No, you are the one seriously suggesting everything.
Well, if you're suggesting the earth is flat, everything that follows that is coming from you.
Further, you have no scale presented on which to base your distances, supposed RE or FE, on which to make any serious suggestions. You just spout off numbers like you have a clue, when in fact, you do not. Highly irresponsible of you.
An absurd accusation. The radius of the earth is based on the consensus model. 60nm per degree of latitude is based on the known size of actual countries. The UK, as I said before in a previous post that you are completely ignoring or just didn't understand, spans roughly 9 degrees of latitude - 540nm, which tallies well with road journeys and generally agreed distances in the UK. Are you challenging these, or do you accept that this is indeed the size of the UK?
Following on from that, the UK you have on the monopole FE map spans the same rough latitude range, so scaling up from that gives the numbers I've used. If you're suggesting that the monopole FET map is a different size, then fine - let's hear it, but bear in mind that means you're then challenging well-established distances like the size of the UK etc.

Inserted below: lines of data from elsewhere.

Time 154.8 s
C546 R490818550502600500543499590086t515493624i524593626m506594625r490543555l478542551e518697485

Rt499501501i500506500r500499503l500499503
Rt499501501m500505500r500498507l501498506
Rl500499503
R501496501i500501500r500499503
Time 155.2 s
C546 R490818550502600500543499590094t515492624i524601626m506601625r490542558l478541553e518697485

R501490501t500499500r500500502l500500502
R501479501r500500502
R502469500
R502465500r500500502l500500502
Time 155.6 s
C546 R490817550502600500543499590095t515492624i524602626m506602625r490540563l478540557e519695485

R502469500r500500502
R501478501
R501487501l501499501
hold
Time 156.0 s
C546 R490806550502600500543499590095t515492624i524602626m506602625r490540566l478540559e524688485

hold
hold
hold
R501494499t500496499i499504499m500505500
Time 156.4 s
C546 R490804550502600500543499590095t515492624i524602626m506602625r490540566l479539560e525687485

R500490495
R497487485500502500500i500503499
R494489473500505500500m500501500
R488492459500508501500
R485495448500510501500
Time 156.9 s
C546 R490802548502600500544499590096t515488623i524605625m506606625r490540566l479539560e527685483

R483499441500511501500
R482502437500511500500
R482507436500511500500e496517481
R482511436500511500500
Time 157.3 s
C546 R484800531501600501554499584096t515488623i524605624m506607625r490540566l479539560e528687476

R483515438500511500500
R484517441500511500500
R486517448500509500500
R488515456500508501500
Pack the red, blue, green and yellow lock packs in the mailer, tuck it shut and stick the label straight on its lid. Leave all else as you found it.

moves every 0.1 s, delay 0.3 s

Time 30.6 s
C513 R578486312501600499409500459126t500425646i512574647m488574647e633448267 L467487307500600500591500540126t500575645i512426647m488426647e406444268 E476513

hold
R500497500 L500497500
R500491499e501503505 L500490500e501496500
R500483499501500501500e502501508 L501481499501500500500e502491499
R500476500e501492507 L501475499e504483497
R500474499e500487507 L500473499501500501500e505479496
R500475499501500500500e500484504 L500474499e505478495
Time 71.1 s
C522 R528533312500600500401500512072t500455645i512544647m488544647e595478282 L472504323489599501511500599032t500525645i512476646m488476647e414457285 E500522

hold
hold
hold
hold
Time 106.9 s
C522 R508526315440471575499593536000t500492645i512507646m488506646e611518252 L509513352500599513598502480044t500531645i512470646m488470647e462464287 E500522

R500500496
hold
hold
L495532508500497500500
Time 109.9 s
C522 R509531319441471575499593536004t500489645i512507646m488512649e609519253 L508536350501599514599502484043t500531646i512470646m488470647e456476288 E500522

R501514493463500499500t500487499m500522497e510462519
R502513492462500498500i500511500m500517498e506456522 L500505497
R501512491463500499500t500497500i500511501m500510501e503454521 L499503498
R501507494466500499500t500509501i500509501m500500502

Further, you were not there to verify anything about either of the conflicts related to the Falklands. Neither conflict lasted for much more than a couple of months and there were very few sorties flown by either the Argentines or Chileans. Much bluster about nothing and
How do you know they were only short conflict(s)? Were you there? Or can we agree that, in fact, forming a consensus view based on aggregated reports from an era is in fact ok?
And the Chileans didn't take part in 1982, so no, they didn't fly any missions.
The number of sorties flown by the Argentinians is also not particularly relevant - they flew, and that's all we need. As it happens, they flew a great deal, and lost a lot of aircraft. Although none, as far as I know, due to their maps being wrong by a factor of 2.5 .
I doubt you have ever been there at all, for that matter.
If you're demanding that level of personal verification for everything, then you aren't going to get anywhere, are you? How do you even know the Falklands exists? Do you doubt the existence of every country unless you have personally been there? Or do you place some degree of trust in the consensus view? You can't have it both ways - if you are only permitting personally experienced views, then you can't yourself discuss anything or anywhere that you haven't got personal knowledge of. I'd suggest that's a pretty ridiculous way to go about things, but it's your call.